源 兼綱(みなもと の かねつな)は、平安時代末期の武将。丹後守源頼行の次男(あるいは三男、五男)。源頼政の養子。
経歴
父頼行が若くして自害したため兄弟らと共に伯父源頼政の養子となり、平氏政権下の都で検非違使を務めた。治承4年(1180年)5月に養父頼政が以仁王を奉じて打倒平家の兵を挙げると、当初平家方は乱の首謀者が頼政であることを把握しておらず以仁王追捕のために招集した検非違使の中に兼綱を含めていた。兼綱は頼政にこの動きを急報。これを受けた頼政は至急以仁王を園城寺に移し、事件は一気に急展開を見ることになる(以仁王の挙兵)。

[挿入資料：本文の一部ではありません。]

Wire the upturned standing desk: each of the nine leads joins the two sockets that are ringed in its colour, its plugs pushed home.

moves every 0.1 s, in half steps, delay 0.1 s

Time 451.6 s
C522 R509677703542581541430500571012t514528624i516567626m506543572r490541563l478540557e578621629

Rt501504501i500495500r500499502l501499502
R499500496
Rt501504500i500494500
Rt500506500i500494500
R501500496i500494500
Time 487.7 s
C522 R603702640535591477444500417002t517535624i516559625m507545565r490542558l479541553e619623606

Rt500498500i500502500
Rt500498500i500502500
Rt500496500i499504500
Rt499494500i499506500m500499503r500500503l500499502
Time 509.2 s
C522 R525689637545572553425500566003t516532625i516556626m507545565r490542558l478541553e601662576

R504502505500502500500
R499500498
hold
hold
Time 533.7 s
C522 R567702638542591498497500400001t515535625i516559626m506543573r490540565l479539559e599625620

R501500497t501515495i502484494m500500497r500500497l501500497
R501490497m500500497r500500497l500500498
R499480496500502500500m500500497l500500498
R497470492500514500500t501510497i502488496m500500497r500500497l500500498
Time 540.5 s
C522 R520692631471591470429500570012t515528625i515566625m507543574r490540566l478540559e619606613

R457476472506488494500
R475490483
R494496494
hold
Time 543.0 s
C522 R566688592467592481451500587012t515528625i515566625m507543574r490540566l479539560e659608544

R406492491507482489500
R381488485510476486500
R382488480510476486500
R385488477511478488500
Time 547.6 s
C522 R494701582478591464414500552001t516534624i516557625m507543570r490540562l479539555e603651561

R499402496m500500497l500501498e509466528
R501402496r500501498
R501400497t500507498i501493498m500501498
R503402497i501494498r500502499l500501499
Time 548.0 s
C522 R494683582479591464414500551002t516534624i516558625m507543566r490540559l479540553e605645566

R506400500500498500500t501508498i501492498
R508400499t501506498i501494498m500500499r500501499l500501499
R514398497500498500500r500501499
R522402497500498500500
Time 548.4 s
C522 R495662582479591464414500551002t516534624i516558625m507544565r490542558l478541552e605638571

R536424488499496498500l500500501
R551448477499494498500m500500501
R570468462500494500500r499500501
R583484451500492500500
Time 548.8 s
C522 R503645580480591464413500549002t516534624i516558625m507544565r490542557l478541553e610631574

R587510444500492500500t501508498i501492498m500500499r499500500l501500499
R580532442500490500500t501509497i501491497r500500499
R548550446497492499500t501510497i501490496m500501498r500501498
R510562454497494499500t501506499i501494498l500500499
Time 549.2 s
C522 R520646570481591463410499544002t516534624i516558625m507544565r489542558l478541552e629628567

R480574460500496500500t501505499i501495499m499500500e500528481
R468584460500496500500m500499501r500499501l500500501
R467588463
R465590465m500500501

その後、義兄弟にあたる源仲綱・仲家[3]および渡辺党の面々らと共に頼政の下に参じ、園城寺から南都(奈良)へ逃れる途中、宇治平等院で頼政を守って壮絶な戦死を遂げた。『平家物語』には「聞ゆる大力」と記され、上総判官藤原忠綱以下平家勢との奮闘の様子が描かれる。また『玉葉』もその猛烈な戦いぶりを「兼綱の矢前に廻る者無し、宛も八幡太郎(源義家)の如しと云々」と伝えている(同書治承4年5月26日条)。
子の顕綱は三河国額田郡大河内(現在の愛知県岡崎市大平町字大河内)へ落ち、智慧伊豆と謳われた松平信綱などを輩出した大河内氏は顕綱の末裔とされる。
脚注
- ^ 『尊卑分脈』
- ^ 『尊卑分脈』には兼隆のみがみえる。
- ^ この挙兵に実の兄弟である正綱(政綱)、宗頼は加わらなかったという(『玉葉』治承4年5月22日条)。